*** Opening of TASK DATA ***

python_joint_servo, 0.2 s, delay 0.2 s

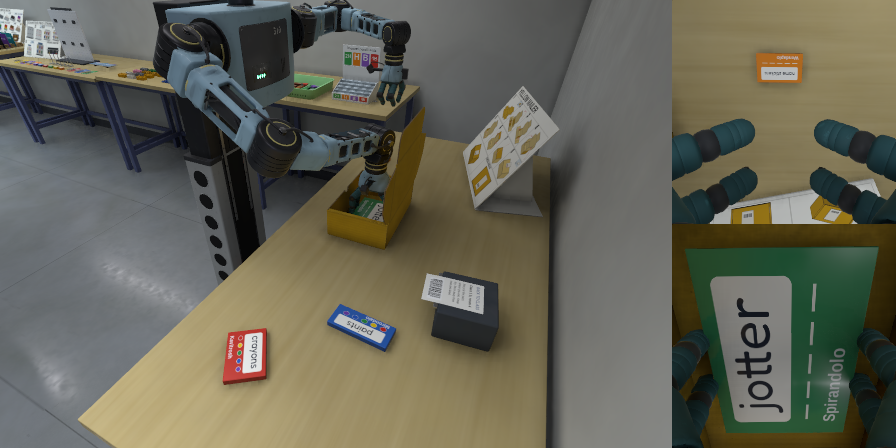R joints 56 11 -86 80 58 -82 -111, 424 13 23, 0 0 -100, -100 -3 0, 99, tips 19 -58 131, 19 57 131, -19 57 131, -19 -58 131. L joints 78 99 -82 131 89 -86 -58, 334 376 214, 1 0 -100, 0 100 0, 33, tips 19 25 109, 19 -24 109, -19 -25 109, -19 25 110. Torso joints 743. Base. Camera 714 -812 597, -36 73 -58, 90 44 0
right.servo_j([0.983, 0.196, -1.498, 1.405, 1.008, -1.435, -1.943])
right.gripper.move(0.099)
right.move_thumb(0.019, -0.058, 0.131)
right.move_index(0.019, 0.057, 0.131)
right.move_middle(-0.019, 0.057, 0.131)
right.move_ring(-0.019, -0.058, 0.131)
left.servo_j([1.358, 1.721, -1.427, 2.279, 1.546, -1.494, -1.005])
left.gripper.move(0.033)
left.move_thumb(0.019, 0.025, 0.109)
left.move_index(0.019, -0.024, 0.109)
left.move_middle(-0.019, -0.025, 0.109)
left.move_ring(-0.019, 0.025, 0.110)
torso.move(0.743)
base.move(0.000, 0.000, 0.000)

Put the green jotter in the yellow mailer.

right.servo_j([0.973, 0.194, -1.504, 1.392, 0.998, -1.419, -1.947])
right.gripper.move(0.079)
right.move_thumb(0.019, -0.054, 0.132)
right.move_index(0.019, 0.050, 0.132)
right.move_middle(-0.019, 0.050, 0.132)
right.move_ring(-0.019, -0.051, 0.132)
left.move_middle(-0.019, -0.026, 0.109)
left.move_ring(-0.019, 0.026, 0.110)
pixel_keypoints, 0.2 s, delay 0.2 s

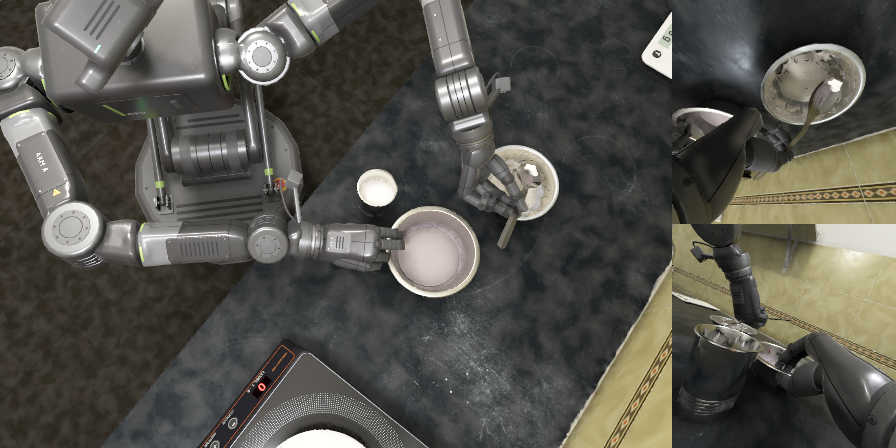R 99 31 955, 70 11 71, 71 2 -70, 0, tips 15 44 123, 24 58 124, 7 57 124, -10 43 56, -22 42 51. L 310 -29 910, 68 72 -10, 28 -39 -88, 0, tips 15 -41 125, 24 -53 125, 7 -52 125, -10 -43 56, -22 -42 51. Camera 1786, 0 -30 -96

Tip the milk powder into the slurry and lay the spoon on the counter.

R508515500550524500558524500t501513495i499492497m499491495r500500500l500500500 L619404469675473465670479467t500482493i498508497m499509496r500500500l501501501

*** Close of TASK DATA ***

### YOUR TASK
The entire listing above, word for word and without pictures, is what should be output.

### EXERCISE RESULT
python_joint_servo, 0.2 s, delay 0.2 s

R joints 56 11 -86 80 58 -82 -111, 424 13 23, 0 0 -100, -100 -3 0, 99, tips 19 -58 131, 19 57 131, -19 57 131, -19 -58 131. L joints 78 99 -82 131 89 -86 -58, 334 376 214, 1 0 -100, 0 100 0, 33, tips 19 25 109, 19 -24 109, -19 -25 109, -19 25 110. Torso joints 743. Base. Camera 714 -812 597, -36 73 -58, 90 44 0
right.servo_j([0.983, 0.196, -1.498, 1.405, 1.008, -1.435, -1.943])
right.gripper.move(0.099)
right.move_thumb(0.019, -0.058, 0.131)
right.move_index(0.019, 0.057, 0.131)
right.move_middle(-0.019, 0.057, 0.131)
right.move_ring(-0.019, -0.058, 0.131)
left.servo_j([1.358, 1.721, -1.427, 2.279, 1.546, -1.494, -1.005])
left.gripper.move(0.033)
left.move_thumb(0.019, 0.025, 0.109)
left.move_index(0.019, -0.024, 0.109)
left.move_middle(-0.019, -0.025, 0.109)
left.move_ring(-0.019, 0.025, 0.110)
torso.move(0.743)
base.move(0.000, 0.000, 0.000)

Put the green jotter in the yellow mailer.

right.servo_j([0.973, 0.194, -1.504, 1.392, 0.998, -1.419, -1.947])
right.gripper.move(0.079)
right.move_thumb(0.019, -0.054, 0.132)
right.move_index(0.019, 0.050, 0.132)
right.move_middle(-0.019, 0.050, 0.132)
right.move_ring(-0.019, -0.051, 0.132)
left.move_middle(-0.019, -0.026, 0.109)
left.move_ring(-0.019, 0.026, 0.110)
pixel_keypoints, 0.2 s, delay 0.2 s

R 99 31 955, 70 11 71, 71 2 -70, 0, tips 15 44 123, 24 58 124, 7 57 124, -10 43 56, -22 42 51. L 310 -29 910, 68 72 -10, 28 -39 -88, 0, tips 15 -41 125, 24 -53 125, 7 -52 125, -10 -43 56, -22 -42 51. Camera 1786, 0 -30 -96

Tip the milk powder into the slurry and lay the spoon on the counter.

R508515500550524500558524500t501513495i499492497m499491495r500500500l500500500 L619404469675473465670479467t500482493i498508497m499509496r500500500l501501501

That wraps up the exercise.